The author had the opportunity of visiting laboratories of the National Centre for Environmental Toxicology in Brisbane, Queensland, Australia and the laboratory of Dr. Linda Lawton, of the Robert Gordon University in Aberdeen, Scotland, U.K. Extensive research programmes are in progress in these institutions on toxigenic algae and certain Sri Lankan scientists are also actively engaged in these studies. While Dr. Wasantha Wickremasinghe is working as a senior scientist at Brisbane, Dr. L. P. Jayatissa, Senior Lecturer in Botany from the University of Ruhuna has returned after spending a sabbatical year at the Robert Gordon University.

It has been reported that photocatalytic oxidation in the presence of titanium dioxide can breakdown most algal toxins and certain bacteria capable of bio-degradation of cyanotoxins have also been isolated. During the recent visit of the author to the laboratory of the Robert Gordon University, Dr. Linda Lawton showed a keen interest in collaborating with scientists in Sri Lanka to study toxigenic algae in our water bodies with the objective of ameliorating this problem.

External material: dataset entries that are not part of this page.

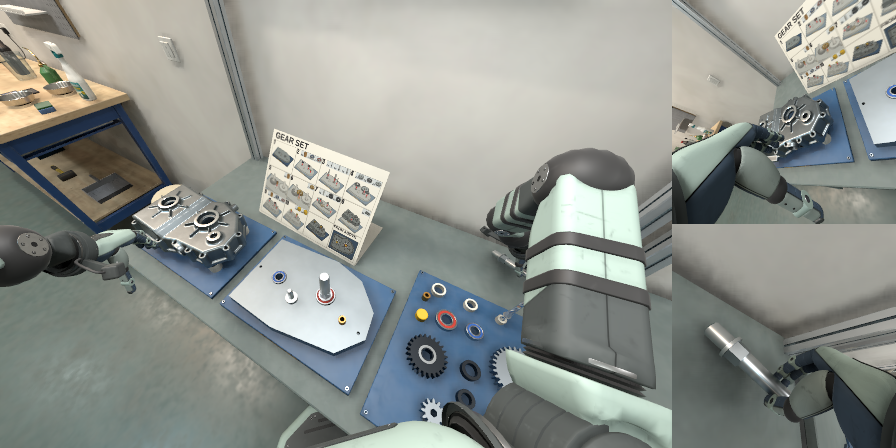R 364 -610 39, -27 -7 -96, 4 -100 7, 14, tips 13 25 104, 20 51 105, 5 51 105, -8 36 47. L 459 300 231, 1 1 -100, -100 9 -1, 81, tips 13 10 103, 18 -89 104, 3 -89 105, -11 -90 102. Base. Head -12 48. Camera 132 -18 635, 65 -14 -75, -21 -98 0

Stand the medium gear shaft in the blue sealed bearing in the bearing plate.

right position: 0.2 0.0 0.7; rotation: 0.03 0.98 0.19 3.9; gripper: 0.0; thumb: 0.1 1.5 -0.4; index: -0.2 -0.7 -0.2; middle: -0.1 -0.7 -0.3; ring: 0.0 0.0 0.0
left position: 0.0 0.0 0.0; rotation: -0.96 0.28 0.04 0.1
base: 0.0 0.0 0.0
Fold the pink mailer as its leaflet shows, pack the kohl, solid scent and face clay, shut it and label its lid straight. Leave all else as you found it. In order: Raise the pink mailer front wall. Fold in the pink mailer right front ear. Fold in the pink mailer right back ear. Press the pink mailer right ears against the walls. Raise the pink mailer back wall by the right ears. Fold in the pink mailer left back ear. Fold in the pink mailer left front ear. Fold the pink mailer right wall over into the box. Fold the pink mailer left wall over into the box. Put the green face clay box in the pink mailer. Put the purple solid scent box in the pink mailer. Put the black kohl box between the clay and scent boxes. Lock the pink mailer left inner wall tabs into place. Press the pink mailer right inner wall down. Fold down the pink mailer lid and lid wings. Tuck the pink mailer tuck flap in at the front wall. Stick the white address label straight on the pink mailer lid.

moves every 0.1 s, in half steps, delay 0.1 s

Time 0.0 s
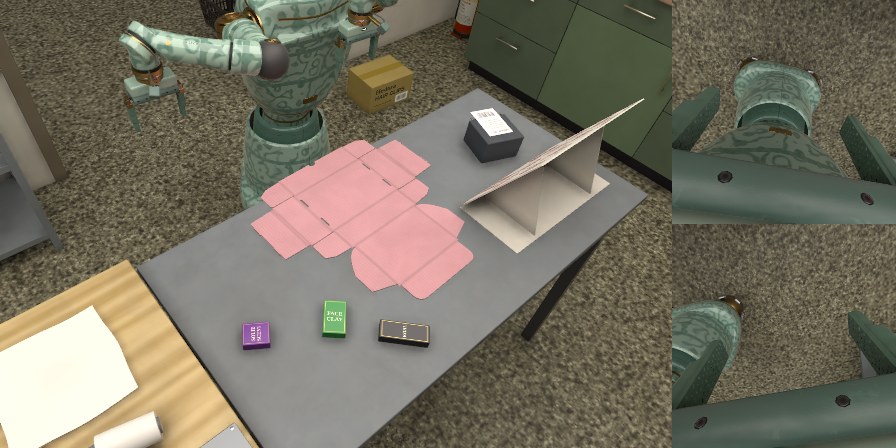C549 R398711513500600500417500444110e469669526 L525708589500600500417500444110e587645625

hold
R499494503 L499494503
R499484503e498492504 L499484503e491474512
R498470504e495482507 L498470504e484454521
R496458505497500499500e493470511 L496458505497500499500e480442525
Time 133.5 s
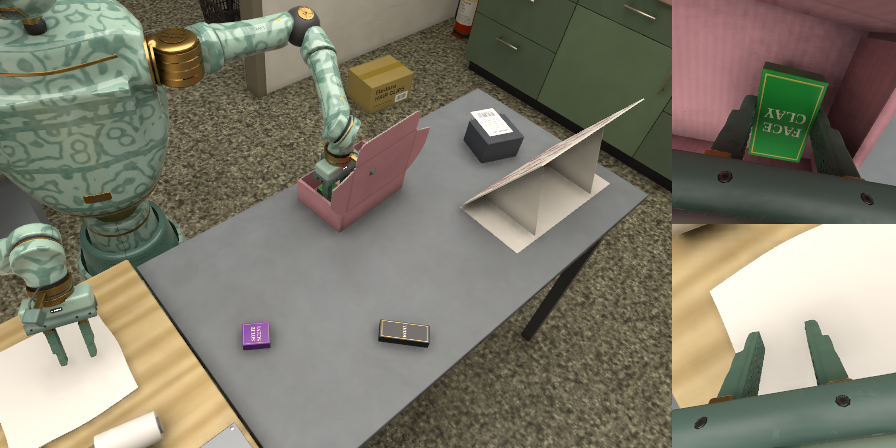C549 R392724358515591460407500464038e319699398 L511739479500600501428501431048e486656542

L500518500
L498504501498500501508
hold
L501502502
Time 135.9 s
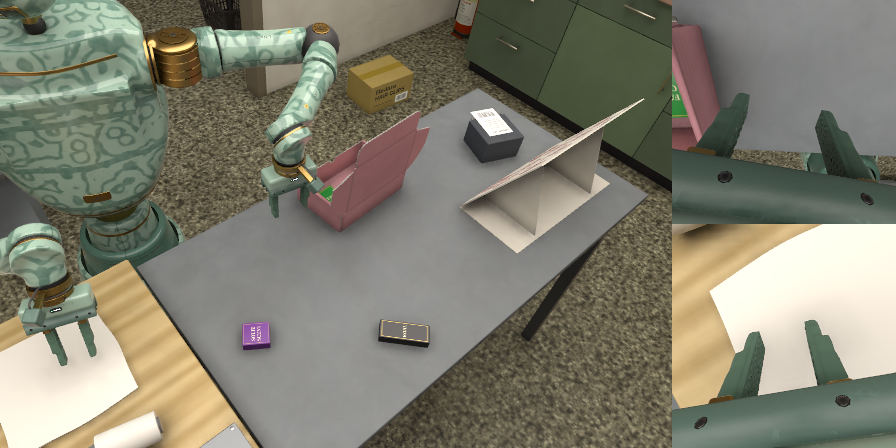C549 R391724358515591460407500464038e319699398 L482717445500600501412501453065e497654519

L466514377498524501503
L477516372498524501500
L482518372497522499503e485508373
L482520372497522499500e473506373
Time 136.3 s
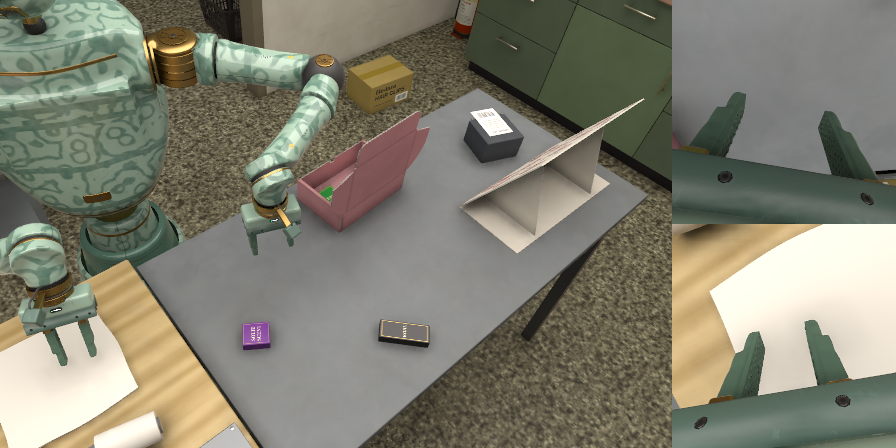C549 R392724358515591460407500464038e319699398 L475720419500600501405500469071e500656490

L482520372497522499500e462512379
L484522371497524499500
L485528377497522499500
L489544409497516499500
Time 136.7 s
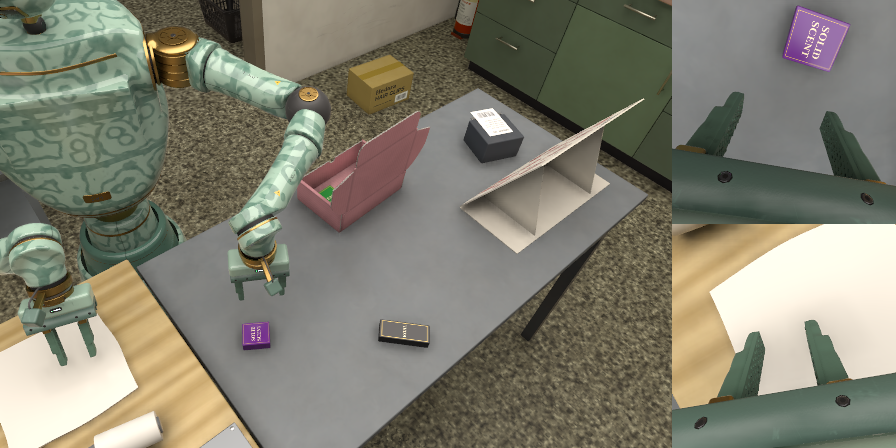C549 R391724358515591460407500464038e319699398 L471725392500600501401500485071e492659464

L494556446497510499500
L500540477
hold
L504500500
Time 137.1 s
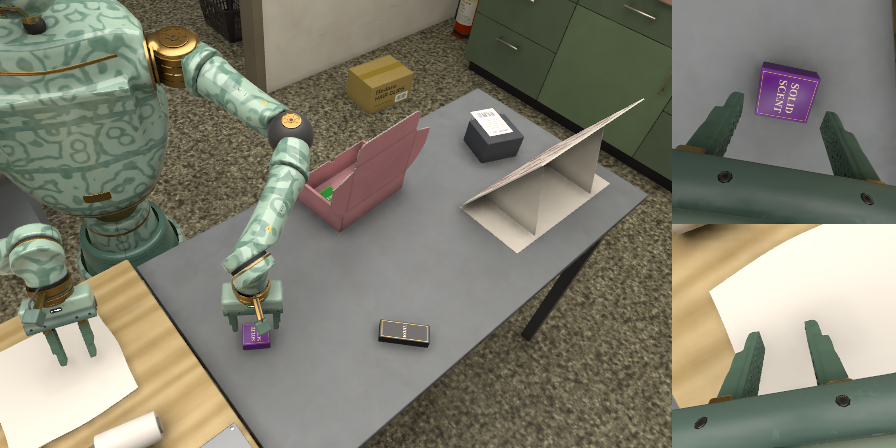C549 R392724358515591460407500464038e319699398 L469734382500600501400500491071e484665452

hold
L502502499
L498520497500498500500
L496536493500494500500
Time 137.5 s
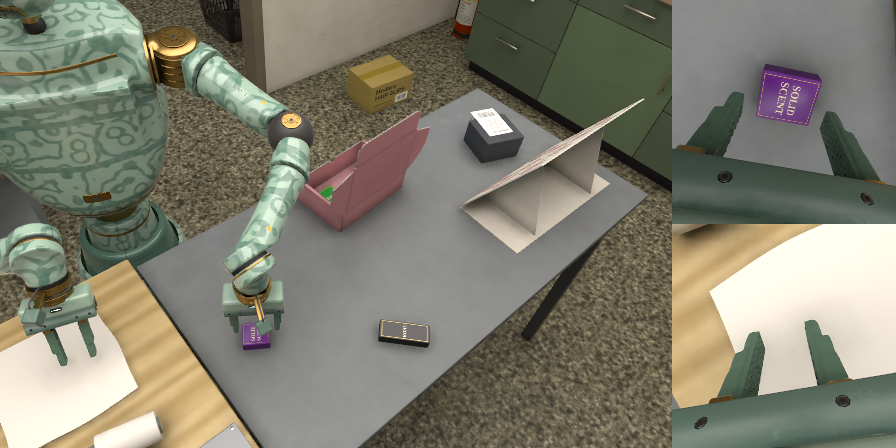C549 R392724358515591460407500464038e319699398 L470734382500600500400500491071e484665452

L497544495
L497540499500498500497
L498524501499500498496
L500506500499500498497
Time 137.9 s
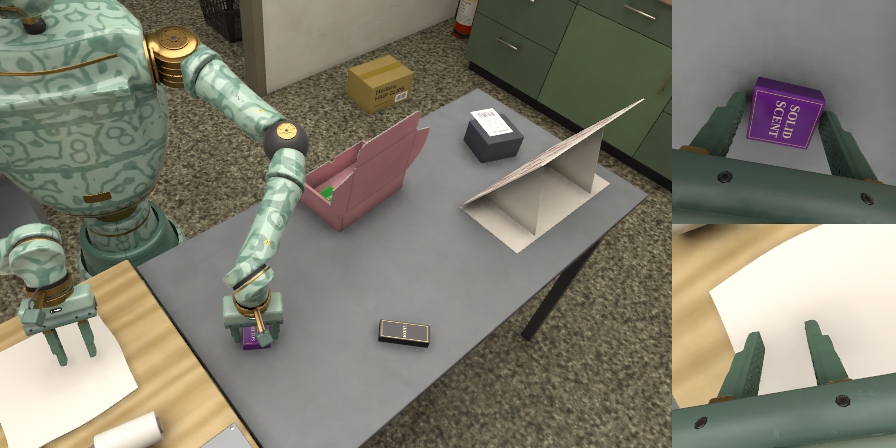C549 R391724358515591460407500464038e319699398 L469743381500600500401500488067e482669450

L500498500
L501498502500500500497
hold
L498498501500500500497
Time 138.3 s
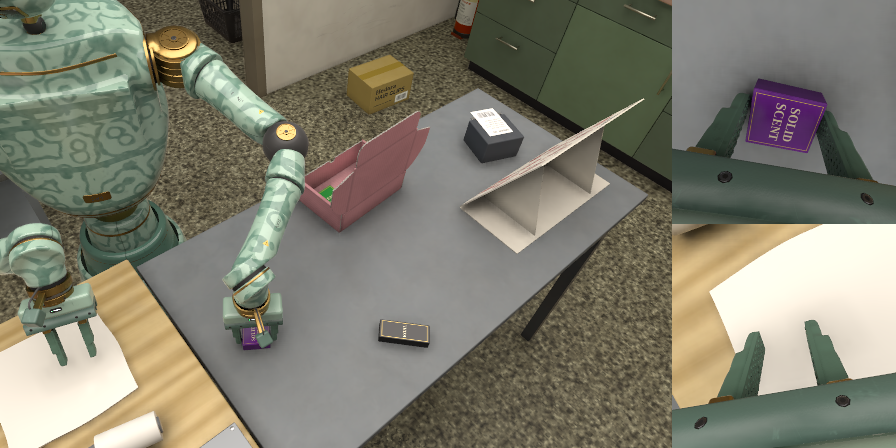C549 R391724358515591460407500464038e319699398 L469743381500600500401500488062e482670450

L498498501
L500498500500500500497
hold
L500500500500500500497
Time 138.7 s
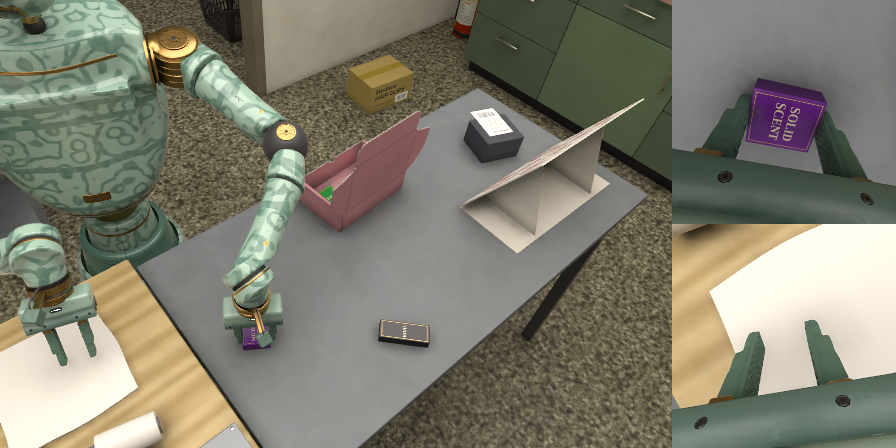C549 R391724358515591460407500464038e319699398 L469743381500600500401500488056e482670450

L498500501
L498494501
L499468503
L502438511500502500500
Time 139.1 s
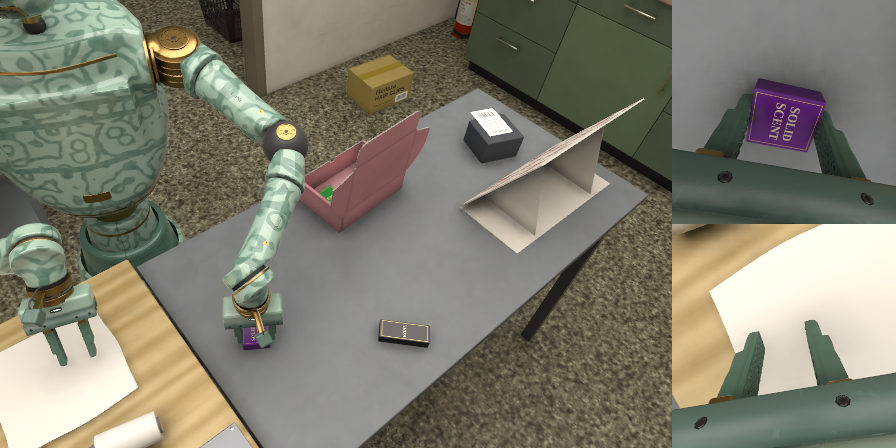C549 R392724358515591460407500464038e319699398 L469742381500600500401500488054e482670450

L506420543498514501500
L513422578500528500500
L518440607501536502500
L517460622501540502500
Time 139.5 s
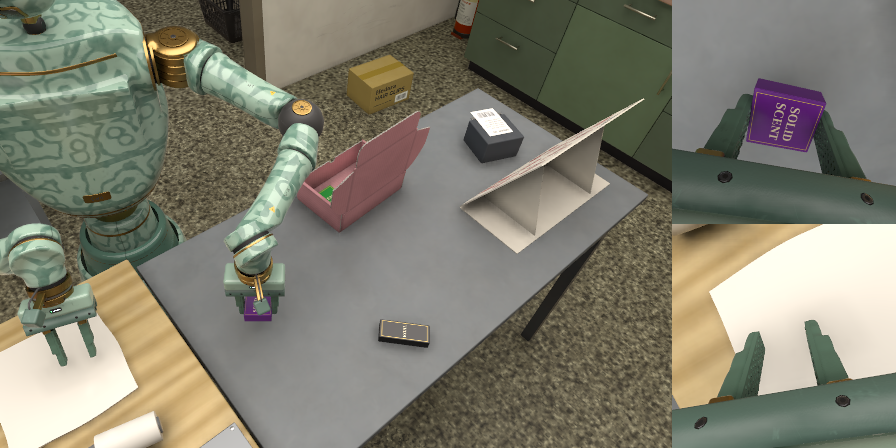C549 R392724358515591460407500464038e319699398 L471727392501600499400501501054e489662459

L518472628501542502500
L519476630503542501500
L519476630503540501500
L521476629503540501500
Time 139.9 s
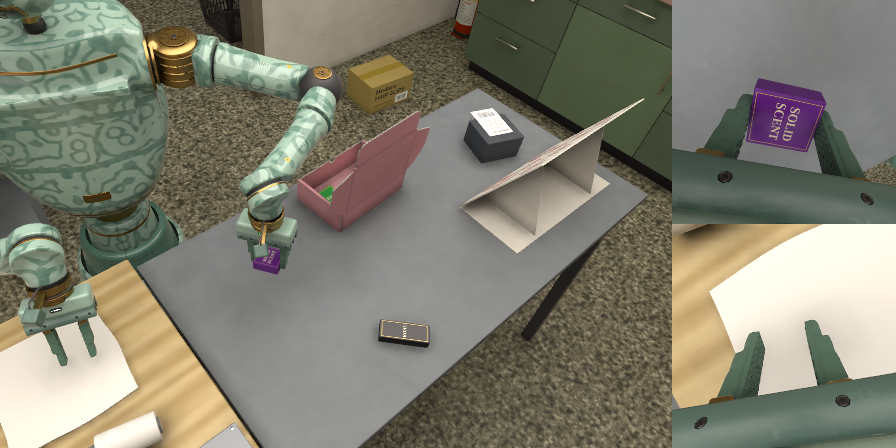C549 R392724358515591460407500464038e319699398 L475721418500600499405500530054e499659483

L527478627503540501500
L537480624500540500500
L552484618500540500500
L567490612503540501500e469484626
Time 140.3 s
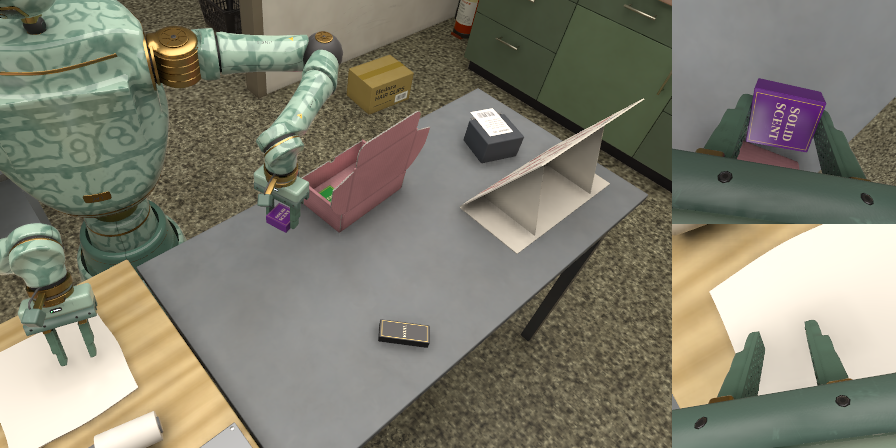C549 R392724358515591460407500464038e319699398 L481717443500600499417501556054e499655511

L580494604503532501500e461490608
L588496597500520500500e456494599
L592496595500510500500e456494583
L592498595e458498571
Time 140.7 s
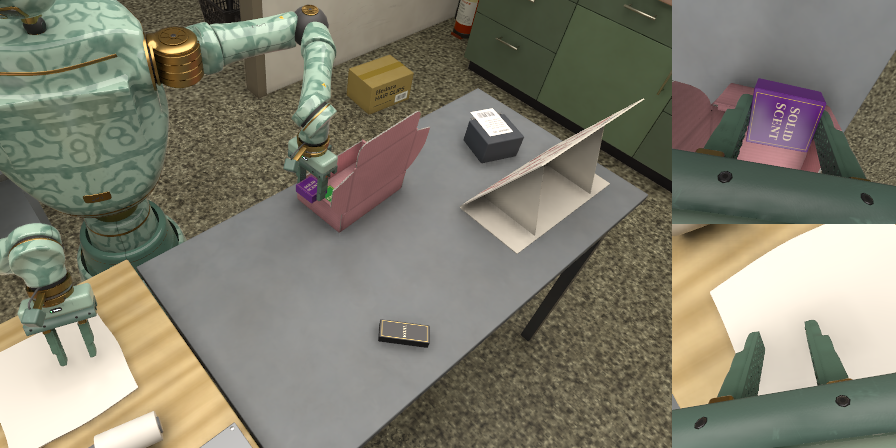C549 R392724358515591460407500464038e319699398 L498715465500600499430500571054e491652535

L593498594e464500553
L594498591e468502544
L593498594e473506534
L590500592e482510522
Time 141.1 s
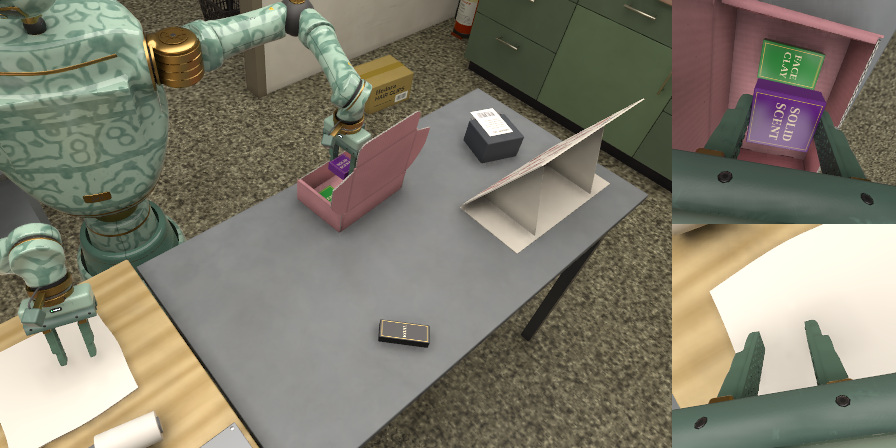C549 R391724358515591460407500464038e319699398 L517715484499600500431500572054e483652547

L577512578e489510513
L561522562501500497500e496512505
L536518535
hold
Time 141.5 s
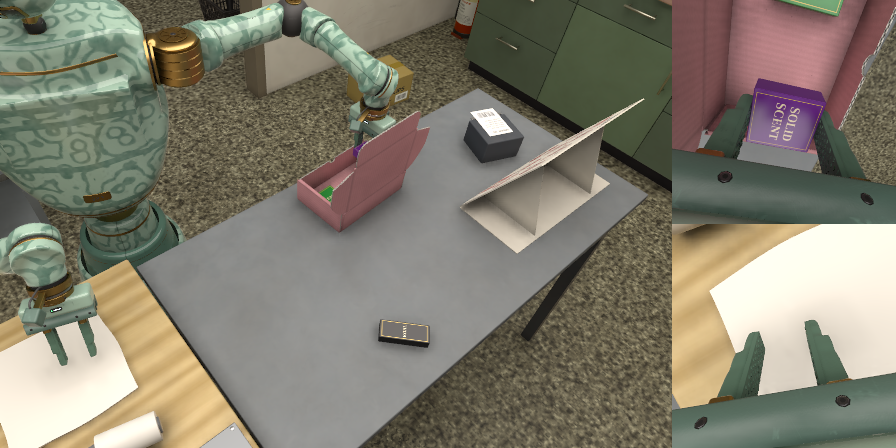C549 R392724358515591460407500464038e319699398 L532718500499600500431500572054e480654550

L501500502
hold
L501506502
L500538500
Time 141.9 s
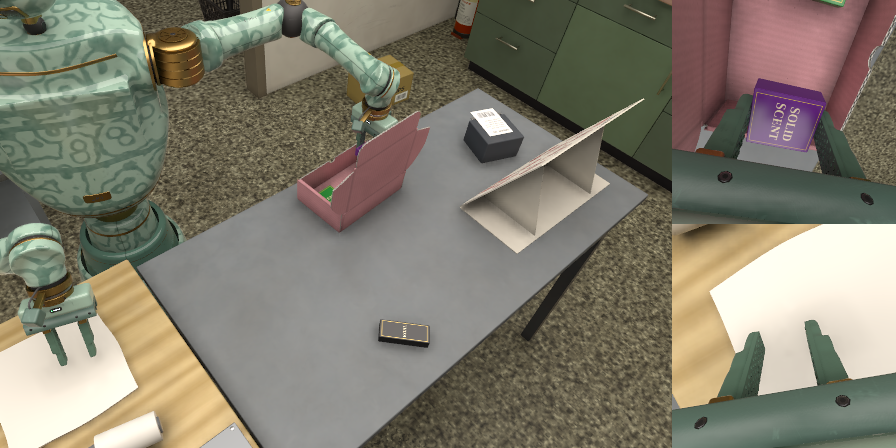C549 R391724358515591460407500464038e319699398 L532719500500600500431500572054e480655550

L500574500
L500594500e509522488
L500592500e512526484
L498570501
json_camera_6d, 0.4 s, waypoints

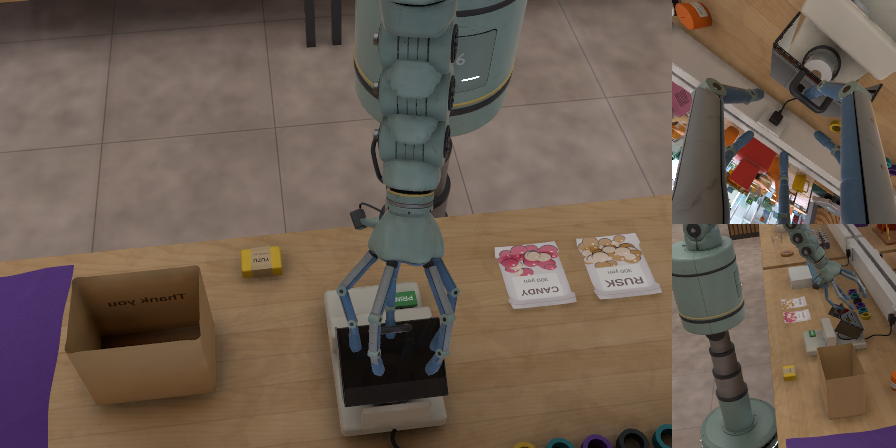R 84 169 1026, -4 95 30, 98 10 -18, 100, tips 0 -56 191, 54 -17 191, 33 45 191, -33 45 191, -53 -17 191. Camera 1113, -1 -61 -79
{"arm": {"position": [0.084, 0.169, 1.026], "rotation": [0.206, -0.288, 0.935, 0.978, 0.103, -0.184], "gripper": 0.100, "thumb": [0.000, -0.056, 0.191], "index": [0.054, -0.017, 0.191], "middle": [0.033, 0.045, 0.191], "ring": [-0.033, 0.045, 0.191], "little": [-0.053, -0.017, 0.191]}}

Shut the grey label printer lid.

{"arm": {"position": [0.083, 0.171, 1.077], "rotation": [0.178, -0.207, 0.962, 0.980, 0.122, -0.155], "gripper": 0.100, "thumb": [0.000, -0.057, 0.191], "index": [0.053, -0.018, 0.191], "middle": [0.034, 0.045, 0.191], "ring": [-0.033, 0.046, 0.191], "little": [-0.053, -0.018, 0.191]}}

We have certain local scientists such as Dr. L. P. Jayatissa (a trained cyano-toxicologist), and Professor E. I. L. Silva at the IFS (an experienced limnologist) who could join the engineers and the chemists of the NWSDB to launch a research programme with the objective of detecting the presence of algal toxins in water resources and seeking remedial measures for them. Highest priority should be given for the establishment of at least one laboratory under the NWSDB for the routine testing of water for these toxins.

This feature article has been written after much thought not with the intention of criticizing or blaming any organization, but to create awareness to a national problem that has received little or no interest primarily due to ignorance and lack of information on these little known toxins.